Member of the Kentucky House of Representatives from the 62nd district
- In office January 1, 1997 – January 1, 2011
- Preceded by: Dean House
- Succeeded by: Ryan Quarles

Personal details
- Born: April 21, 1956 (age 70) Georgetown, Kentucky, U.S.
- Died: May 28, 2026 Georgetown Kentucky
- Party: Democratic
- Alma mater: University of Kentucky; University of Louisville;
- Occupation: Real estate broker, auctioneer, meat cutter

= Charlie Hoffman =

American politician

Charles Rodrick "Charlie" Hoffman (1956–2026) was an American politician and former Democratic member of the Kentucky House of Representatives from 1997 to 2011. He represented Kentucky's 62nd House district, which included parts of Fayette, Owen, and Scott counties.

== Background ==
Hoffman was born in Georgetown, Kentucky, and graduated from Georgetown High School in 1974. He received his real estate broker's license in 1980.

== Political career ==
From 1990 to 1996, Hoffman served as a county commissioner on the Scott County Fiscal Court.

In 1996, incumbent Dean House of Kentucky's 62nd House district chose not to seek reelection. Hoffman won the 1996 Democratic primary election with 1,529 votes (33.8%) against three other candidates, and was unopposed in the 1996 Kentucky House of Representatives election and was elected with 8,811 votes. He would be reelected in 1998, 2000, 2002, 2004, 2006, and 2008.

Hoffman served as majority caucus chairman from 2007 to 2008, and led the Democratic majority to its height of 66 Democrats and 34 Republicans in the House.
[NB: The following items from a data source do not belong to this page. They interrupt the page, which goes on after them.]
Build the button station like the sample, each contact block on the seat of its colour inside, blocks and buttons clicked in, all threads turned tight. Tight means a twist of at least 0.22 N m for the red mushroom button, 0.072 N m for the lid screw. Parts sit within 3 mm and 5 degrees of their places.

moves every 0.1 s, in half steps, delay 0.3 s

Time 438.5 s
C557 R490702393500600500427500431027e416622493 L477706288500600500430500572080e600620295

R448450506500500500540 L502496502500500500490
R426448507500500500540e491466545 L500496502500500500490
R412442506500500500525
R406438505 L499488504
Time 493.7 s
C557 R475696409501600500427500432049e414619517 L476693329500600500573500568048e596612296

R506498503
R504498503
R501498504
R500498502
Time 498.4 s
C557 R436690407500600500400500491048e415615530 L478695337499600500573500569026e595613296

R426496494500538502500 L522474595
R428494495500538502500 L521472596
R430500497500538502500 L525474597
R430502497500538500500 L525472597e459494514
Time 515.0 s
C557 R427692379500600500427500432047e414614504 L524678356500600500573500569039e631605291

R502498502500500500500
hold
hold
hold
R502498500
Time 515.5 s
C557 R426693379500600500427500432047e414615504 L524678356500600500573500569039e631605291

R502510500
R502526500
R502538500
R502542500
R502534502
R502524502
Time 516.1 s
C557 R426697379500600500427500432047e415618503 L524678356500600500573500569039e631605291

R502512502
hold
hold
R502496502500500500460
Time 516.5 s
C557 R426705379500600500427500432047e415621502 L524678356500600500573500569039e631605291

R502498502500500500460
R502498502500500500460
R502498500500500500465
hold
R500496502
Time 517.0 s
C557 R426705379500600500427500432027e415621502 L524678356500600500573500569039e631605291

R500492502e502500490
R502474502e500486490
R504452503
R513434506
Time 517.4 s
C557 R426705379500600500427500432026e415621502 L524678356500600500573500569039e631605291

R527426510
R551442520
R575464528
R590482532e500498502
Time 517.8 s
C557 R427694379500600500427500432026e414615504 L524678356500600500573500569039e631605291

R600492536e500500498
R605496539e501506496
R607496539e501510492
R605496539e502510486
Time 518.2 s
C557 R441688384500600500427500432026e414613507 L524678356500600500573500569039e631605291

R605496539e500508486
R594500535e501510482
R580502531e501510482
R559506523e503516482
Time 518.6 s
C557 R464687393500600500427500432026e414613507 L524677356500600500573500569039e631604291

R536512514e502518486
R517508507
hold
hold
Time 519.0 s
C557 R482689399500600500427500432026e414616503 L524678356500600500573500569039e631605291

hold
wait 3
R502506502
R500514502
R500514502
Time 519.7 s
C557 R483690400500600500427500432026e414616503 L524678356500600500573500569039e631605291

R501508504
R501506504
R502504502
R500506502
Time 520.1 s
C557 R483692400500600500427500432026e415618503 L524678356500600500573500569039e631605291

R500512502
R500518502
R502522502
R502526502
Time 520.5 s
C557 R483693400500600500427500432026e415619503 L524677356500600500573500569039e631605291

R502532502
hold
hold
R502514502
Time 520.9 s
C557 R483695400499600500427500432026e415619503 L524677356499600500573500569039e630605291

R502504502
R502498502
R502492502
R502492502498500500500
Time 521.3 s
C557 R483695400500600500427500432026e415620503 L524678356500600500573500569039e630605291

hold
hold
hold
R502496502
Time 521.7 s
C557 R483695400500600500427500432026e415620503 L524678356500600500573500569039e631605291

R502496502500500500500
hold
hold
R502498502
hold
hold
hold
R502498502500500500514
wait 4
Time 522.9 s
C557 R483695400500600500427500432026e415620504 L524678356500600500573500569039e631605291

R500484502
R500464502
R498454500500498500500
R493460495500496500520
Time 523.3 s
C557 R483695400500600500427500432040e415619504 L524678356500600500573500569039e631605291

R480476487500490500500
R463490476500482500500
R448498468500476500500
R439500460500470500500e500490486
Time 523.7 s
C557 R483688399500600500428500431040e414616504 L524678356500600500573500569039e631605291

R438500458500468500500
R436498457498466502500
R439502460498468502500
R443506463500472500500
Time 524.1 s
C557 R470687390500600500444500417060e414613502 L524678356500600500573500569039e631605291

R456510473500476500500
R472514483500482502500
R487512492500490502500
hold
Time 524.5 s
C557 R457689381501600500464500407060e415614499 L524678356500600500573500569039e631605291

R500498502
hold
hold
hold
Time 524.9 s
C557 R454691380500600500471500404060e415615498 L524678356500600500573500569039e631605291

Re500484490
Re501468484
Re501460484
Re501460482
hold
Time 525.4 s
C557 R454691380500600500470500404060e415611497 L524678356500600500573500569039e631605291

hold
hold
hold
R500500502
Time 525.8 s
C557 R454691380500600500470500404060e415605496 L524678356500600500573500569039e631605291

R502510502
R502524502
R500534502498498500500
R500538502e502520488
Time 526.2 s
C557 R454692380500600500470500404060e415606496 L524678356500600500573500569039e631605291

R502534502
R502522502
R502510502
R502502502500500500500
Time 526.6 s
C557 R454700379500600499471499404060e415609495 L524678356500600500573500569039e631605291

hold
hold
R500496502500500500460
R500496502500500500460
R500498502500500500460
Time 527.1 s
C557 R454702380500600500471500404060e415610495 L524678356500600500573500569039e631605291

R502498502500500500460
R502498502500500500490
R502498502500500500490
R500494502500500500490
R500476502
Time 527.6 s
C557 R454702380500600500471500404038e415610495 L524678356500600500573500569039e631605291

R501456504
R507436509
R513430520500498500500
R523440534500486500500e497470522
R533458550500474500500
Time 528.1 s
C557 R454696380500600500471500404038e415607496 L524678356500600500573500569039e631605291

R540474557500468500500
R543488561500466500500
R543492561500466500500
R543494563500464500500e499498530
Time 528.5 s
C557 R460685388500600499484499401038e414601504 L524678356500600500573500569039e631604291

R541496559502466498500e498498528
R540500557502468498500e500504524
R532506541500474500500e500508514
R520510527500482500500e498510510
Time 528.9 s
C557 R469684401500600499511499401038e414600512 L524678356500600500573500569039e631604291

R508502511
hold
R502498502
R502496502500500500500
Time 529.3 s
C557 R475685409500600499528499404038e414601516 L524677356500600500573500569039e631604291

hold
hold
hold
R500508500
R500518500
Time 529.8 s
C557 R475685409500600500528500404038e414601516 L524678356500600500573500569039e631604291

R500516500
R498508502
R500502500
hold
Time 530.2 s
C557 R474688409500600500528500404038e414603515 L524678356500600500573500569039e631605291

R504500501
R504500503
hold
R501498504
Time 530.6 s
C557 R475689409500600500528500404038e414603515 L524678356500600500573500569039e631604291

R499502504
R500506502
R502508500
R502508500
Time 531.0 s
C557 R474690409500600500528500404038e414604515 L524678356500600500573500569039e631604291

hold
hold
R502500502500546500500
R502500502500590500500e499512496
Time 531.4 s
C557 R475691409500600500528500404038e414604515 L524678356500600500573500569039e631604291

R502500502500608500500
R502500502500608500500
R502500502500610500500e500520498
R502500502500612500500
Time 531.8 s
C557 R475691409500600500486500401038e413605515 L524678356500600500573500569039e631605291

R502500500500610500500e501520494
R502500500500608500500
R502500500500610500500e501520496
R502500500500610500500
He was defeated in the 2010 Kentucky House of Representatives election, garnering 8,287 votes (49.3%) against Republican candidate Ryan Quarles.

Hoffman was defeated in the 2016 Kentucky Senate election by incumbent Damon Thayer of Kentucky's 17th Senate district; Hoffman garnered 17,302 votes (32%).

== Legal issues ==
In 2016, Hoffman was arrested following an incident at a bar in Georgetown, Kentucky for a variety of charges including public intoxication, resisting arrest, and evading police. In 2024, Hoffman was arrested again following a dispute regarding a political yard sign displayed by his neighbor. He was charged with false reporting, resisting arrest, assault of a police officer, disorderly conduct, criminal mischief, and menacing.